Título: O Diário de Anne Frank

Anne Frank nasceu em 12 de Junho de 1929. Ela morreu aprisionada no campo de concentração Bergen-Belsen, três meses antes de completar 16 anos. Otto H. Frank (Pai de Anne) foi o único membro da família que sobreviveu ao Holocausto. E morreu em 1980.

Anne Frank escreveu um diário entre 12 de Junho de 1942 à 1º de Agosto de 1944. A princípio guardava-o para si mesma. Até que, certo dia, de 1944, Garret Bolkestein, membro do governo Holandês no exílio, declarou em transmissão radiofônica que, depois que a guerra terminasse, esperava recolher testemunhos oculares do sofrimento do povo Holandês sob ocupação Alemã e que estes pudessem ser postos à disposição do público. Referiu-se especificamente a cartas e diários.
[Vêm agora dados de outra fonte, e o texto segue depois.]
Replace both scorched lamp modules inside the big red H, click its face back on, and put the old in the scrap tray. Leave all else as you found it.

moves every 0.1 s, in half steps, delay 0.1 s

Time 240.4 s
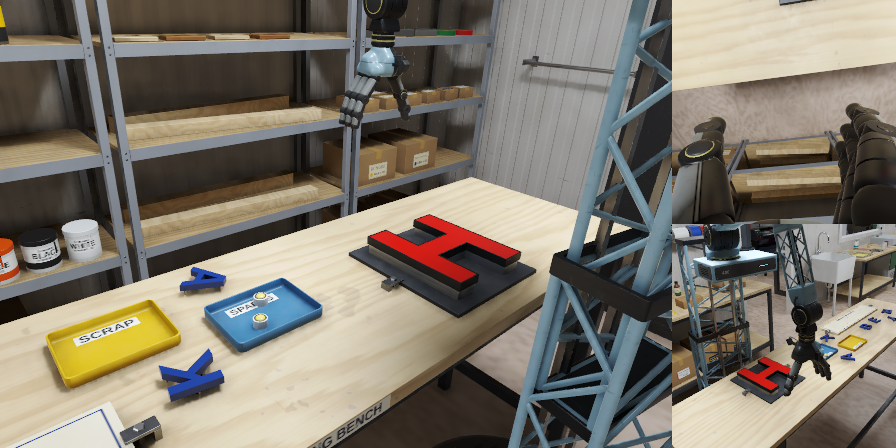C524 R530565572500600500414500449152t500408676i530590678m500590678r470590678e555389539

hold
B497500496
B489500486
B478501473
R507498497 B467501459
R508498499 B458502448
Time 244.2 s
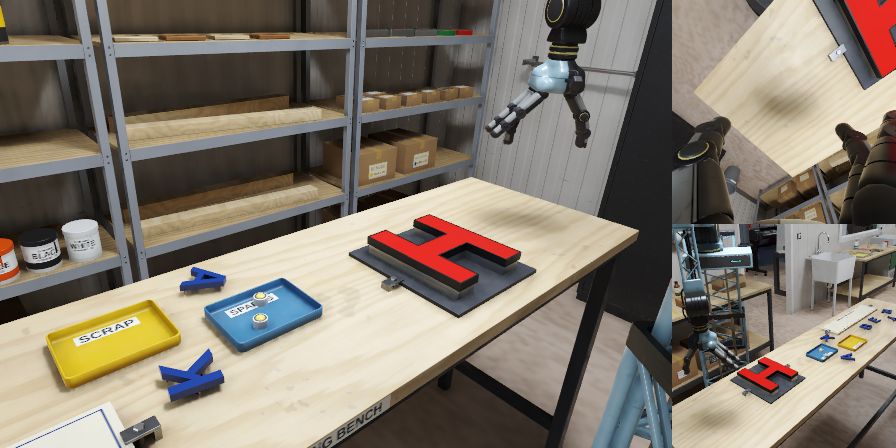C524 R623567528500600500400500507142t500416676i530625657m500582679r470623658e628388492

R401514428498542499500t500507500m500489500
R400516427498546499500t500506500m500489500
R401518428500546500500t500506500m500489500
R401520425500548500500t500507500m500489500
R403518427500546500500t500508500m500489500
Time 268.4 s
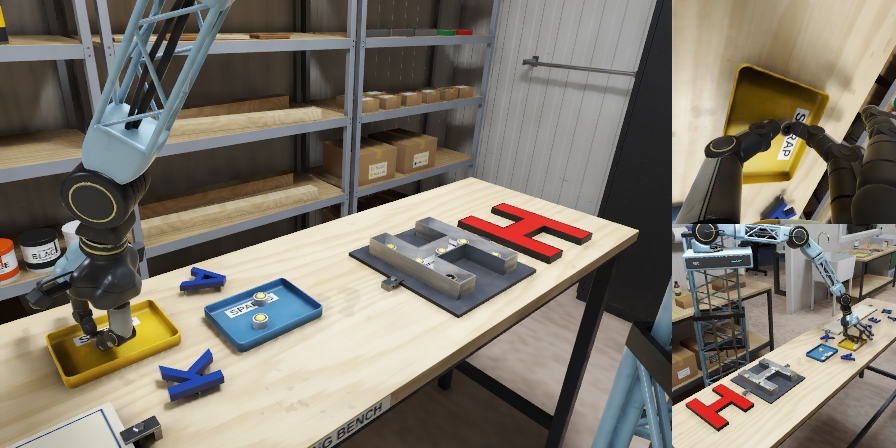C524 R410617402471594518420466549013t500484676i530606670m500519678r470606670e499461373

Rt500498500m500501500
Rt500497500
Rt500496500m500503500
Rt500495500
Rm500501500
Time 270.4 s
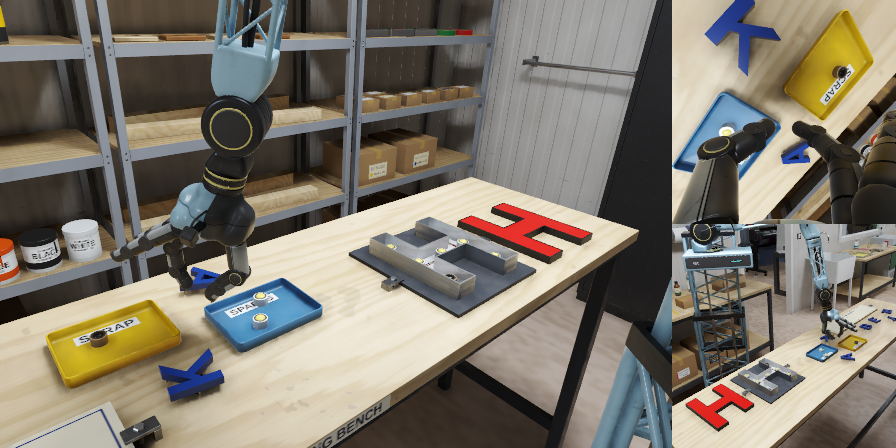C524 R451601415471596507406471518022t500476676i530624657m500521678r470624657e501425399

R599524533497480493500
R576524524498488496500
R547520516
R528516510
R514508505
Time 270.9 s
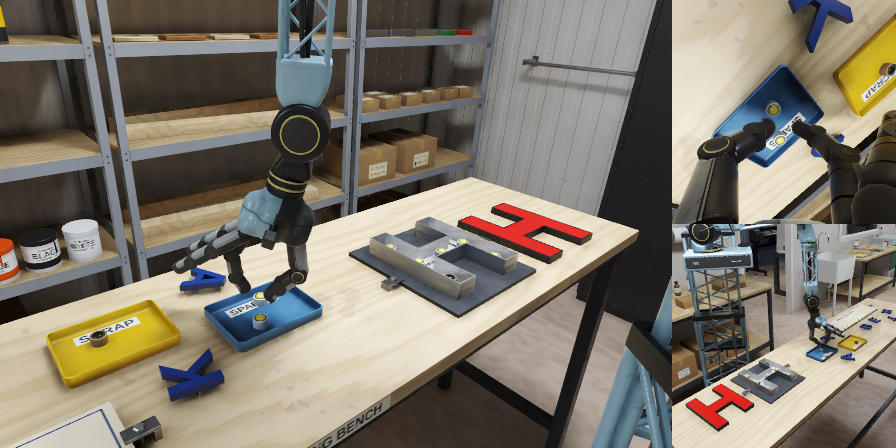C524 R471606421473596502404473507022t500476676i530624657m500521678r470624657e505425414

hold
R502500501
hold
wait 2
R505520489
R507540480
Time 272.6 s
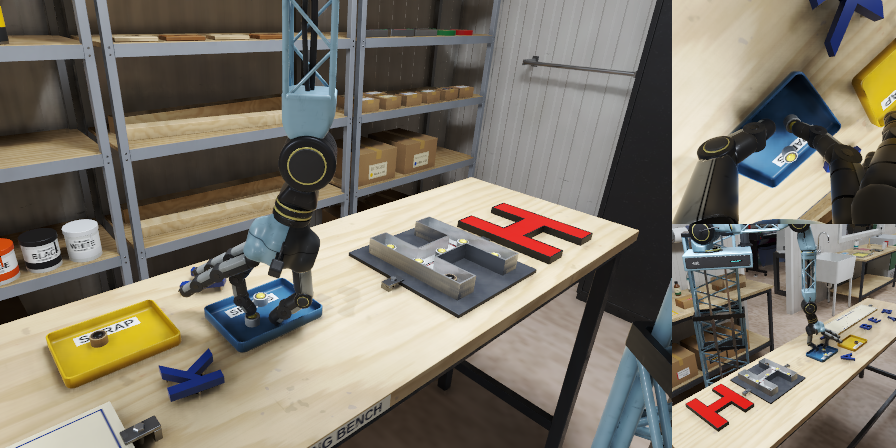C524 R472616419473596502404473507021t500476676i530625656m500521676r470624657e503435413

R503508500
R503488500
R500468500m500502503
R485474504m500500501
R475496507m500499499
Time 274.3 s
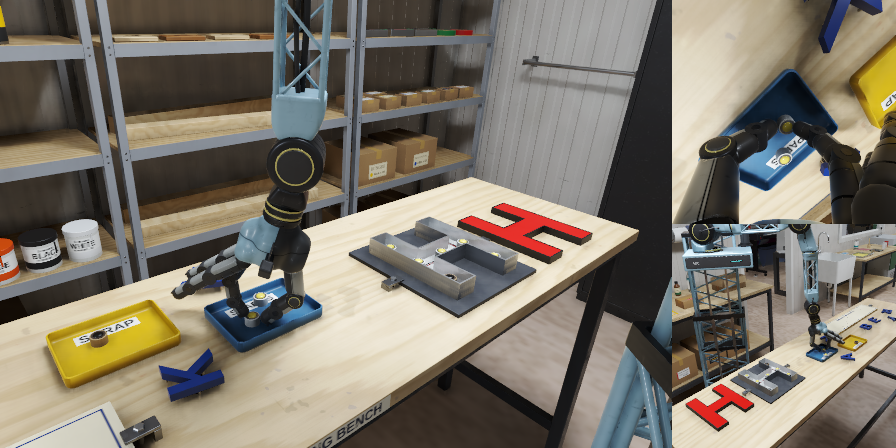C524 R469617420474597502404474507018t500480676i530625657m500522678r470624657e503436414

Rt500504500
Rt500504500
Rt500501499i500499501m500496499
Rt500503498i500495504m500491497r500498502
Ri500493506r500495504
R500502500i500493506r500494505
Otto Frank foi quem se dedicou a levar a mensagem do diário da filha às pessoas do mundo todo.

Nota da Blogueira: Meu amigo leitor, é bom lembrar que ao ler as palavras escritas por Anne, vivi intensamente um pouco mais do que foi ser Judeu naquela época, e me compadeci do sofrimento deles, sentindo que hoje, temos tudo nas mãos e mesmo assim estamos em busca de algo maior.